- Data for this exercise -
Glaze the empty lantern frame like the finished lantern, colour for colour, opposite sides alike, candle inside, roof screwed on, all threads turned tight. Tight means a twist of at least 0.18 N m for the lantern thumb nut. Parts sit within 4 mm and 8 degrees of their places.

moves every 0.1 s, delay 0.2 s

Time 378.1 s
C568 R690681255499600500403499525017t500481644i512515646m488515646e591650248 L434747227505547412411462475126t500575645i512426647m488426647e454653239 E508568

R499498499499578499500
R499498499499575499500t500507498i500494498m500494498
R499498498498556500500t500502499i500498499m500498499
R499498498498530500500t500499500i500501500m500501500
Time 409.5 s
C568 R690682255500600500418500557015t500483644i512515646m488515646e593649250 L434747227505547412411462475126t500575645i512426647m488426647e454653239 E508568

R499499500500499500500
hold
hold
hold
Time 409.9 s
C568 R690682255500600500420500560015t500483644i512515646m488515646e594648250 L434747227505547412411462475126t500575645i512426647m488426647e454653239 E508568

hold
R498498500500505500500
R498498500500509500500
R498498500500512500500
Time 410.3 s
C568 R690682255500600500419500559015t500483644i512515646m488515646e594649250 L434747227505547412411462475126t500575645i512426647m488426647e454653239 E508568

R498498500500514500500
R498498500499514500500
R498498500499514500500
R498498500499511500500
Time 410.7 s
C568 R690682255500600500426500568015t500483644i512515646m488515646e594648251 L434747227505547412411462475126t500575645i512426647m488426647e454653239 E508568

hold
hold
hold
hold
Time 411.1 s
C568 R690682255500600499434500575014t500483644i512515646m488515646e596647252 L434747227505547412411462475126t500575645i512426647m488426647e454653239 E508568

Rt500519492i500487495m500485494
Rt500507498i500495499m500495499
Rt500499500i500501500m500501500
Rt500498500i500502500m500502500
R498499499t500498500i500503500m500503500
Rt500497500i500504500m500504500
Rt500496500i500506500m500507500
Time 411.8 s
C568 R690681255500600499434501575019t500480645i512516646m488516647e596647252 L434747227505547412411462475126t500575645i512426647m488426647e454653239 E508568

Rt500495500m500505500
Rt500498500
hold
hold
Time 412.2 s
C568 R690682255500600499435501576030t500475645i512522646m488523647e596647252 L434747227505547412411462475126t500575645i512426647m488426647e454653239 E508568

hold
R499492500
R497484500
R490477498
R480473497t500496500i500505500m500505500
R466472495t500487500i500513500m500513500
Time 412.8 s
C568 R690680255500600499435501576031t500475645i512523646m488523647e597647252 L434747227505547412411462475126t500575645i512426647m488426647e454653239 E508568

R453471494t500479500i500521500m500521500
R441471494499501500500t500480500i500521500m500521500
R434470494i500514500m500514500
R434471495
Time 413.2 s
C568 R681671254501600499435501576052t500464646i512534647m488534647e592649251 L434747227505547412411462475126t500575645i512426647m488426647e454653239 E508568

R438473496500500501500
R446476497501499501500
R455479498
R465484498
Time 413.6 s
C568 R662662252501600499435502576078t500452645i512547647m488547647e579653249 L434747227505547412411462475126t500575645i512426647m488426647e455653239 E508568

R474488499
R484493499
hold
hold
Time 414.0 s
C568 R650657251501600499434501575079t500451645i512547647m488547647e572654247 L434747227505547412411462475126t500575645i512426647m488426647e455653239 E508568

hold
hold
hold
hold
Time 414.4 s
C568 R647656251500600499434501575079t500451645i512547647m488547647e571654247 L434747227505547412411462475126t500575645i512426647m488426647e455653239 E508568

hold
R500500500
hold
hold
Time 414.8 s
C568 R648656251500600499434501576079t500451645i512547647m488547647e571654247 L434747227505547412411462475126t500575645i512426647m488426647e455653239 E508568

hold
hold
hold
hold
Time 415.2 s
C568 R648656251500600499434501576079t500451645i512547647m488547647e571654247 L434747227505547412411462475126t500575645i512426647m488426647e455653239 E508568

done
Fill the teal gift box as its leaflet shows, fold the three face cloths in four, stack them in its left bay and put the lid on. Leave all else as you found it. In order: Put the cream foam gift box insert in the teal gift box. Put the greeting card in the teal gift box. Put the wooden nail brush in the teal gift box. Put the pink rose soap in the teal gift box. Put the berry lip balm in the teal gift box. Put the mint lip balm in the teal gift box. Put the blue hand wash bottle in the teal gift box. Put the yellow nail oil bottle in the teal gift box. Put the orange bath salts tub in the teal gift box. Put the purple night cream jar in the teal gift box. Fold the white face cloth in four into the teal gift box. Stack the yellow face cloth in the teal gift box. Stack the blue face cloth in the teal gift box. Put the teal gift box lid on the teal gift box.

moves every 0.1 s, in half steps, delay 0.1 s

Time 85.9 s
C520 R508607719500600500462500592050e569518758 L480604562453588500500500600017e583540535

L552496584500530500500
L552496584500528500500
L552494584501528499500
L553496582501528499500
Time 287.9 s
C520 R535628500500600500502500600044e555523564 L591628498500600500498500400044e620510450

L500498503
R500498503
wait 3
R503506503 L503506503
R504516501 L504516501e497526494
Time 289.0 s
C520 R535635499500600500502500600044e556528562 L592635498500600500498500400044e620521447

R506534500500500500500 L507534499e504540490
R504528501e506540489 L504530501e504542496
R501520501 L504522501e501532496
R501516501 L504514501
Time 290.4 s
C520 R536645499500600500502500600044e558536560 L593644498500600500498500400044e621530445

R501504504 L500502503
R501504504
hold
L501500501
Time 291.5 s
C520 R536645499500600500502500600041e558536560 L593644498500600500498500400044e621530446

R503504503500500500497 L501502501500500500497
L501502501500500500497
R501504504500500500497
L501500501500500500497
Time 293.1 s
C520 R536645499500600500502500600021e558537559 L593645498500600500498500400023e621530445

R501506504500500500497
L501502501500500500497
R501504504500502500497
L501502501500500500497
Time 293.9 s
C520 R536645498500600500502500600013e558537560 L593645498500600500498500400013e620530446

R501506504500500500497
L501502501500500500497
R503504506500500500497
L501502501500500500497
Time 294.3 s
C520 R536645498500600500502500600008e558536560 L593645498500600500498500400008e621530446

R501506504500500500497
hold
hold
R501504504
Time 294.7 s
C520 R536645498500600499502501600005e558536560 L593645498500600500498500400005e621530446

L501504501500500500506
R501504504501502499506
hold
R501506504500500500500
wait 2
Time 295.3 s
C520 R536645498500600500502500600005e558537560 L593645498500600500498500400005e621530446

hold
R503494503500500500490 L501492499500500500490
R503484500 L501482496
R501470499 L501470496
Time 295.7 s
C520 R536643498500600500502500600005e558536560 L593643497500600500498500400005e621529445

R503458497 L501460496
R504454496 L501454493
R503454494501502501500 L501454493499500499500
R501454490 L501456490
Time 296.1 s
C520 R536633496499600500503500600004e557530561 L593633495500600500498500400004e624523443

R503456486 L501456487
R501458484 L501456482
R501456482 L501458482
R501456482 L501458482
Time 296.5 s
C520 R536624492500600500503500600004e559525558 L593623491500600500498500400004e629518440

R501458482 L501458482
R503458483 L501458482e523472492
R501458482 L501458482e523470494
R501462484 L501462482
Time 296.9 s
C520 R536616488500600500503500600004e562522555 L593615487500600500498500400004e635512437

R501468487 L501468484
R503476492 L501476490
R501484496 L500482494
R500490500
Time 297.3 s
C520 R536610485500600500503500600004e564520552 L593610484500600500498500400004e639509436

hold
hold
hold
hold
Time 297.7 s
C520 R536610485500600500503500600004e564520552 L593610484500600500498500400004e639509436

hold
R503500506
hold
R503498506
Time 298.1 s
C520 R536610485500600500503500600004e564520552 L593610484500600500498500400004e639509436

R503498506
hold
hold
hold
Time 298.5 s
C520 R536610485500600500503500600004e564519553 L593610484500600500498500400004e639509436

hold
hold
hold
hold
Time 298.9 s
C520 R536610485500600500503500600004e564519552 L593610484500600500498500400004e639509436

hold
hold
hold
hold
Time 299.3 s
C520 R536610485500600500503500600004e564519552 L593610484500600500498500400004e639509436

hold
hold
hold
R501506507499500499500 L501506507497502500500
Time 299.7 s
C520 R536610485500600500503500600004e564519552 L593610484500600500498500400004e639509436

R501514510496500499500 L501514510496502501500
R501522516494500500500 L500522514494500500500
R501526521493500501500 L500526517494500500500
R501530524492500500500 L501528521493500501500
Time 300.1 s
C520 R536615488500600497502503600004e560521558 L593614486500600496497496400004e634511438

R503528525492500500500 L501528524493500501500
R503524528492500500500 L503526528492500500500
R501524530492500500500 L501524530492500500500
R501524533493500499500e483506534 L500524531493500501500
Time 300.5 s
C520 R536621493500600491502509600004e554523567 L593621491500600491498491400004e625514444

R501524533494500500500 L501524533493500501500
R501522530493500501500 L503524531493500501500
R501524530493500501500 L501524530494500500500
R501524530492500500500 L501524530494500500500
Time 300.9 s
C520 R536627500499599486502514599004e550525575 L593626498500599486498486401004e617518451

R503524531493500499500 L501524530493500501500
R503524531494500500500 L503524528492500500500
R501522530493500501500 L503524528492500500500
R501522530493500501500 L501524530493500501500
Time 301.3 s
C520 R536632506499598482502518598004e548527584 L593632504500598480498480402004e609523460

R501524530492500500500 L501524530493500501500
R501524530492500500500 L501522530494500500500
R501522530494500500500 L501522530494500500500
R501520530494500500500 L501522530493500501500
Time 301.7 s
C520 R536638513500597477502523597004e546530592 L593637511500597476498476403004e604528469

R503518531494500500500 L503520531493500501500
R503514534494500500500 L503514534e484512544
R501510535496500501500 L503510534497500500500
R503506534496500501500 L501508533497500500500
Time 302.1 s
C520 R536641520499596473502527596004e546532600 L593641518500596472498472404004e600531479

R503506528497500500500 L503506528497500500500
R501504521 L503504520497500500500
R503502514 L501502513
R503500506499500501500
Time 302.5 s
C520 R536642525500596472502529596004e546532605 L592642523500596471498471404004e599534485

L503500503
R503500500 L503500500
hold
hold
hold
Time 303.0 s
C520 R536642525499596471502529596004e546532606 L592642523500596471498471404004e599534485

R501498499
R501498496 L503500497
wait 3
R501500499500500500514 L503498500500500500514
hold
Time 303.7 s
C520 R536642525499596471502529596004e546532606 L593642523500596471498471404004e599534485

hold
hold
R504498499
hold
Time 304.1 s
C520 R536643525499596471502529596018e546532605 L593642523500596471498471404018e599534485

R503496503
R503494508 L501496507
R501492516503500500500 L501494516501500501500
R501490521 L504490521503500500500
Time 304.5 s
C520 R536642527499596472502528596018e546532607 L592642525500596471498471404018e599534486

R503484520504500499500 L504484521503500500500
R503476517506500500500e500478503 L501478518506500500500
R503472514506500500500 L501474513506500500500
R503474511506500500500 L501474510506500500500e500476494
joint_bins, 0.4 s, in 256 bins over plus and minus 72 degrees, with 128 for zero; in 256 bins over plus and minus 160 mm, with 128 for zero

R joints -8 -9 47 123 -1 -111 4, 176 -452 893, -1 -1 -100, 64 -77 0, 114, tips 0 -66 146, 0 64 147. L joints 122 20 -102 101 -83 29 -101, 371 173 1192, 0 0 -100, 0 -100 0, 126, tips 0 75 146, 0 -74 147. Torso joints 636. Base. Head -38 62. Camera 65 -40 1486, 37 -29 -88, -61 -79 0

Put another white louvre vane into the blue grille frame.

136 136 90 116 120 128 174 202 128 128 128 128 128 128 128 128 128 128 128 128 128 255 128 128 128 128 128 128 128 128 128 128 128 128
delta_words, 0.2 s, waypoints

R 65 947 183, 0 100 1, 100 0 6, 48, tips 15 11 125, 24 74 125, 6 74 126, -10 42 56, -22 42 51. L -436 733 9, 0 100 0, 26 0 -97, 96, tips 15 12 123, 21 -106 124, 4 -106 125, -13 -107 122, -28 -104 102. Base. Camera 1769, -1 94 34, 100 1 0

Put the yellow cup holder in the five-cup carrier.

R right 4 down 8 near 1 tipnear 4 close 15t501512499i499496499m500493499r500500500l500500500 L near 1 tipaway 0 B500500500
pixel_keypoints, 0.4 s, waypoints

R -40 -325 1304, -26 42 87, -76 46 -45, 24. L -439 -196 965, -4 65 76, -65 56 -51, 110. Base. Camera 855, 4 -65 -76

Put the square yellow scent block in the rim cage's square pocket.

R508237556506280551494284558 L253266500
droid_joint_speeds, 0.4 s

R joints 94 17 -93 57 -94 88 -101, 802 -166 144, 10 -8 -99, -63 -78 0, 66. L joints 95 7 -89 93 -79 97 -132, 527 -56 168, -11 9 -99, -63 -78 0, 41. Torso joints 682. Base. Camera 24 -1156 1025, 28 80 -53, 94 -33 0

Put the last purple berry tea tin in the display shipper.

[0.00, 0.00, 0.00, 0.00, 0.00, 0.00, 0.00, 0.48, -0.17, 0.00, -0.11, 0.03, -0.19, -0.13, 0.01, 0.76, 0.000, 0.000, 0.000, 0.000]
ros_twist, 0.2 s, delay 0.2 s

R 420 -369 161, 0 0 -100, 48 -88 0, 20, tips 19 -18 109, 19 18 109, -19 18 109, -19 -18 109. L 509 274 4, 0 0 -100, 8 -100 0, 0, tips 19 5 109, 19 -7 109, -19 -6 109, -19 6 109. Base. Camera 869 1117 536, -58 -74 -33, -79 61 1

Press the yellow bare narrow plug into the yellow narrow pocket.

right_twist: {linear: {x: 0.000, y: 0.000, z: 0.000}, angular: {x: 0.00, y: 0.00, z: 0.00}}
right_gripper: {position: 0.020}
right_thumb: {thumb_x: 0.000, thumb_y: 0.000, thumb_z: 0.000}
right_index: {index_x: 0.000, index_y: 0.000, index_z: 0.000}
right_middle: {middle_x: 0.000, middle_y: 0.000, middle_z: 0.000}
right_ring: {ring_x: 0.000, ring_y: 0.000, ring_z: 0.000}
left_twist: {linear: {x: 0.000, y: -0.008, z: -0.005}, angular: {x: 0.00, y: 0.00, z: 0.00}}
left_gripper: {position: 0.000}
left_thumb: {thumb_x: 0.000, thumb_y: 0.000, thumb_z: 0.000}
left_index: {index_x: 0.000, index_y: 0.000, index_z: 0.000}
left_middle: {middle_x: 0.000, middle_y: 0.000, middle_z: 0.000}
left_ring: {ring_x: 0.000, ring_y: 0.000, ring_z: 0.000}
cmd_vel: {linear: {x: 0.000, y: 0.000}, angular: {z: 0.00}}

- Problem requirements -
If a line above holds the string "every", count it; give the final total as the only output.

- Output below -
2